林凡忙重新穿上衣服開門出去,“怎麼回事?”
護衛道:“大人,我們巡視時候,在門外發現了一個人。”
“一個人?”林凡一邊急匆匆往前院走,一邊問,“什麼人?抓到了嗎?”
護衛答:“回大人,是那位顧少君。
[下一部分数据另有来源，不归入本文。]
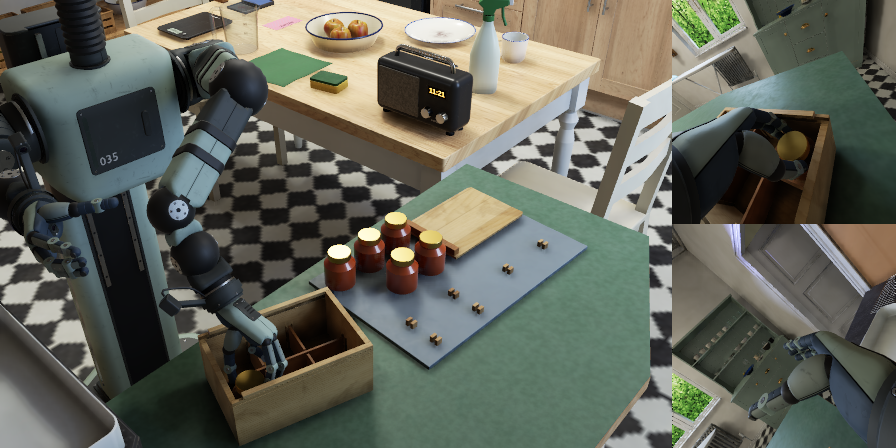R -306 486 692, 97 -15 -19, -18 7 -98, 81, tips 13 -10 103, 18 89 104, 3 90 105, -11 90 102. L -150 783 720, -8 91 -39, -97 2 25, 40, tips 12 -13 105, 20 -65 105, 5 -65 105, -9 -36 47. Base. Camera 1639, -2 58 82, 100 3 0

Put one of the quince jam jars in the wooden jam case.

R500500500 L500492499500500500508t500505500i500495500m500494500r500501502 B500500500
”
“顧少君?”林凡腳步一頓,扭頭難以理解地看著下屬,“都這麼晚了,他還來乾嘛?你有沒有跟他說,皇上現在不想見他?你們沒勸他走嗎?就這麼點小事,還要我來教你們?”
護衛支支吾吾道:“不是屬下沒說,而是……大人,您去外麵看了就明白了。”
林凡一頭霧水地走出莊子大門,剛出去,就看到門外台階上躺著一個人,定睛一瞧,不是顧憫還能是哪個?
林凡連忙過去關心地詢問:“顧少君?您怎麼躺這兒了?”
然而,林凡一靠近便聞到了顧憫身上衝天酒氣,登時明白了為什麼下屬不知道該如何處理這事兒。
這事確有點棘手啊,倘若顧憫是上門想見皇上,或許還能把人趕走,可現在人家隻是躺在外麵,又沒說要進去,而且這人都醉得不省人事了,就算跟他說了什麼,他也都聽不見。
林凡一連叫了顧憫幾聲,顧憫都毫無反應,好像已經睡死過去了一樣,沒轍,隻能摸下巴想辦法。
林凡雖身在行伍,但也聽過京中顧憫得皇帝盛寵傳聞,這愛侶之間啊,有磕磕絆絆是難免事,但大多都是床頭吵架床尾和。